Friday, August 7, 2020

Plague Update #33 - No Unicycles but Sex is Still OK

 The streets of Melbourne are empty and the only sound to be heard is the hysterical weeping of a million parents as they realise that they have to spend even more time with their children.  The weeping of the children would be louder but they slid into catatonia some time ago.  Melbourne is under curfew, grim faced military personnel are knocking on doors to make sure the disease ridden are staying at home and my plague correspondent's husband can no longer ride his unicycle to the shops.

To be fair its a sort of off/on curfew.  You're allowed out during the daylight as long as you have a legitimate reason.  Legitimate reasons include shopping, exercise and sex.  At night everybody is locked down and you just have to have sex with whoever is available in your own home.  It would seem that the coronavirus only travels at night.

Nursing homes are still the epicentre of the latest outbreak with the elderly dead being carried out in droves.  Given that nursing homes are essentially storage facilities for the feeble and failing and are run by people whose principal interest is making a profit out of the entire enterprise I'm a little surprised there were any living people in the places before the virus struck.  Politicians (largely those in opposition) have made dark mutterings about investigations into some of these homes.  Those politicians in power have been trying to soft pedal a bit for a very simple reason.  The more private nursing homes there are the less the government has to support the elderly and the near dead.  If it is revealed that our private nursing homes are ill run hell holes some of them might be driven out of business (or at least forced to rebrand) which would immediately place pressure on the government to pick up the slack.  Therefore the government is desperately trying not to discover that private nursing homes are ill run hell holes.
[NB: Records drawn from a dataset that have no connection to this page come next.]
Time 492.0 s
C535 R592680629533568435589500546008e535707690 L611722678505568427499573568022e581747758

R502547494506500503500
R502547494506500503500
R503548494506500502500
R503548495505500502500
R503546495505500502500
In my slightly less infected neck of the woods we appear to be teetering on the edge of disaster without (so far) quite tipping over.  New cases are in the low teens daily as opposed to Victoria where they're in the middle hundreds.  Adding credence to the "coronavirus only travels at night" theory most of the new cases seem to be connected with people on pub crawls.  Personally I don't see why you can't do a pub crawl during the day but there are still some people who think that 10am is a little early to be starting on your third vodka and tonic.  Among those people is my stuffed puffin who has taken to hiding all the alcohol in my flat in the hopes that I might still be sober at midday.  Frankly I think that's a bad idea, if he ever gets to encounter my real personality he's going to be sorely disappointed and possibly deeply terrified.

Still there is some amusement to be gained.  There is a court case going on over in Western Australia challenging the legality of their border closure.  This case was brought by a, well let's call him a businessman since a phrase like "bloated criminal" might be misinterpreted, who was greatly wrath that border closures actually applied to him as well.  At the time the Federal government eagerly joined in this case since it was annoyed that Western Australia had implemented these measures when it was hoping to get through this without having to go too far.  Since then Victoria has exploded, every state is locking off every other state and the government has realised that supporting a morally dubious blow hard isn't exactly a public relations success story.  The government is belatedly trying to extricate itself from the entire mess and is now backpedalling so fast its falling over itself coming forward.

Desperate for some good news I contacted this blog's silver linings reporter to see if she could provide a ray of sunlight in the gathering gloom.  It has to be said she came up trumps.

"Tasmania's economy is now the strongest in Australia," she announced in tones of mingled smugness and astonishment.

"Say that again?"

She repeated herself and I got her to go through it one more time just to make sure I was hearing her correctly.  There are two principal reasons for Tasmania's near miraculous elevation to the top of Australia's economic heap.  Firstly when the bulk of your economy relies on welfare payments the collapse of the overall economy isn't going to have as much effect on you as it might in an area that used to have jobs.  The second reason is the quarantine.  Tasmania still isn't letting anyone from outside into the state and furthermore most of the other states have similar strictures in place.  Up until this time the first thing any Tasmanian who acquired some money did was leave Tasmania.  Now more or less imprisoned on their little isle they are, with varying degrees of reluctance, holidaying locally and pumping some money into their state's economy.  As long as the mainland mortality rates remain high Tasmania will continue to experience a boomtime.

I congratulated my correspondent on her state's unexpected achievement but she didn't seem as pleased with it as I thought she might.  On closer interrogation it turns out with all of the Tasmanians holidaying at home it was getting increasingly difficult for her to book space at camping grounds.  There was a very real danger that her children might have to spend much of the Spring and Summer months under a solid roof rather than a tent.  In the background I could hear her children celebrating immoderately.